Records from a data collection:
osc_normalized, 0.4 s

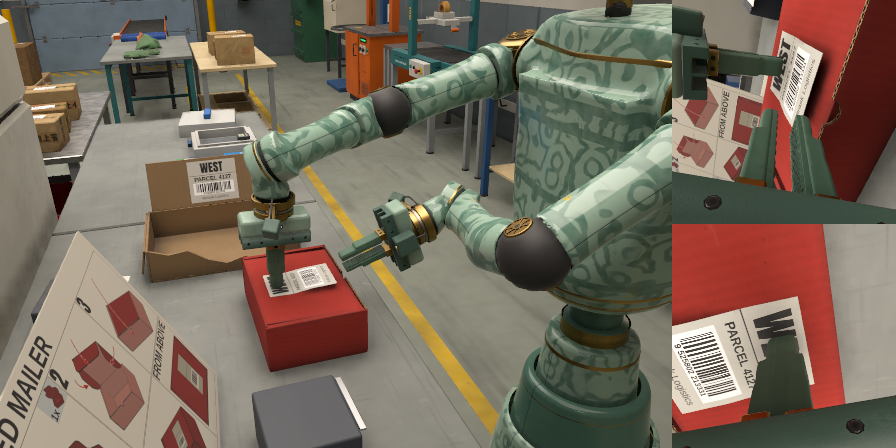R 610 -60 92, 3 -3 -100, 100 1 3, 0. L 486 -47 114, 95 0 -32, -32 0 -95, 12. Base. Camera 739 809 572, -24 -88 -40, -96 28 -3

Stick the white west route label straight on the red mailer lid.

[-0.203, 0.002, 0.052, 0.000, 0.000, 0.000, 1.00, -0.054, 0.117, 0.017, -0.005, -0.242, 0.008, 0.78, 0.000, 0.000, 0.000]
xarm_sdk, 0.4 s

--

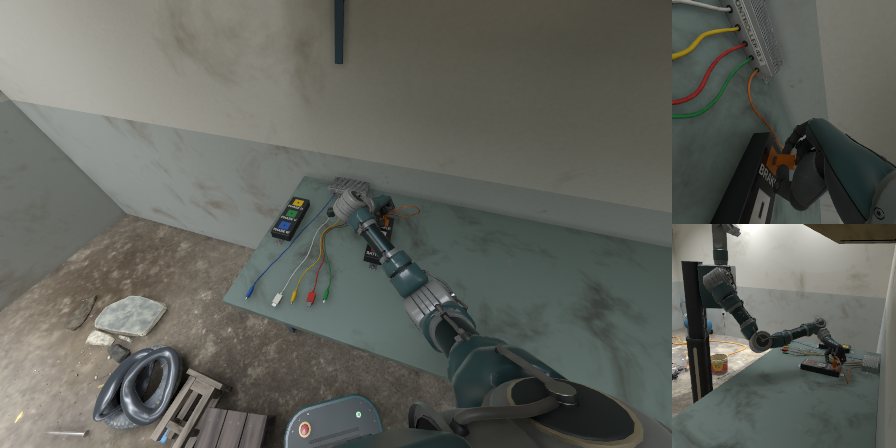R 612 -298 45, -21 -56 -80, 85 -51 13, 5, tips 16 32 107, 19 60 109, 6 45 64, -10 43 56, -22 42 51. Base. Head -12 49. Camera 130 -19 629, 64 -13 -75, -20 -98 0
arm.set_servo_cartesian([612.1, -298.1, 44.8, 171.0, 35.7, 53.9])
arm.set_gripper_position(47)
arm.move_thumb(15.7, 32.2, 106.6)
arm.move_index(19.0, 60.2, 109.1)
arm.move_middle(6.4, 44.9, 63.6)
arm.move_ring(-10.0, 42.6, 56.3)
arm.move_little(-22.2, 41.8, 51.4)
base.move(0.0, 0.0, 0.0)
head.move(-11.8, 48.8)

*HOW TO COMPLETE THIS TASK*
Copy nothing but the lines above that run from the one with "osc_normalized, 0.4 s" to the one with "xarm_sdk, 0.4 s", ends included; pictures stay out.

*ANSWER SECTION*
osc_normalized, 0.4 s

R 610 -60 92, 3 -3 -100, 100 1 3, 0. L 486 -47 114, 95 0 -32, -32 0 -95, 12. Base. Camera 739 809 572, -24 -88 -40, -96 28 -3

Stick the white west route label straight on the red mailer lid.

[-0.203, 0.002, 0.052, 0.000, 0.000, 0.000, 1.00, -0.054, 0.117, 0.017, -0.005, -0.242, 0.008, 0.78, 0.000, 0.000, 0.000]
xarm_sdk, 0.4 s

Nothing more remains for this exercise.